Sub-Nyquist Tensor Beamformer: A Coprimality Constrained Design

Adaptive beamforming using sparse arrays can alleviate system burden with a sub-Nyquist sampling rate while achieving high resolution. To process multi-dimensional signals without losing structural information, tensor models can be incorporated in the beamformer design. Unfortunately, existing tensor beamformers are only suitable for uniform arrays and cannot handle ambiguous sidelobes caused by sparse sensor deployment. In this article, we propose a sub-Nyquist tensor beamformer based on a coprimality constraint. Specifically, the signals received by the sparse subarrays of a coprime planar array are modeled as two sub-Nyquist tensors.
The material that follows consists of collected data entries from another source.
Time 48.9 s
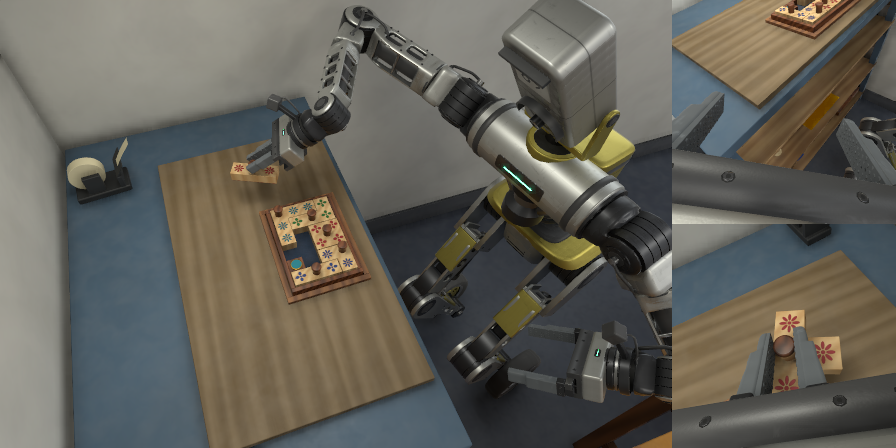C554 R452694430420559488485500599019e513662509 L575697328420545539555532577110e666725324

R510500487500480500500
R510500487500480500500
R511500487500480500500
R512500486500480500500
To enhance the desired component of the sub-Nyquist tensor signals, we formulate a pair of tensor beamformer weights and investigate the principle of tensorial signal filtering. A coprimality-based combined distortionless response constraint is then imposed to jointly optimize the tensor beamformer weights, which eliminates spatial aliasing. Moreover, to solve the joint coprime tensor beamformer weights optimization problem with non-convex tensor-based objective and constraint, we decompose it into interconnected bidirectional sub-beamformer optimization problems, which are further relaxed to ensure the convexity. The relaxed problems are solved by an alternating minimization approach with global convergence. Simulation results demonstrate the superiority of the proposed sub-Nyquist tensor beamformer over conventional beamformers in terms of mainlobe enhancement and sidelobe attenuation.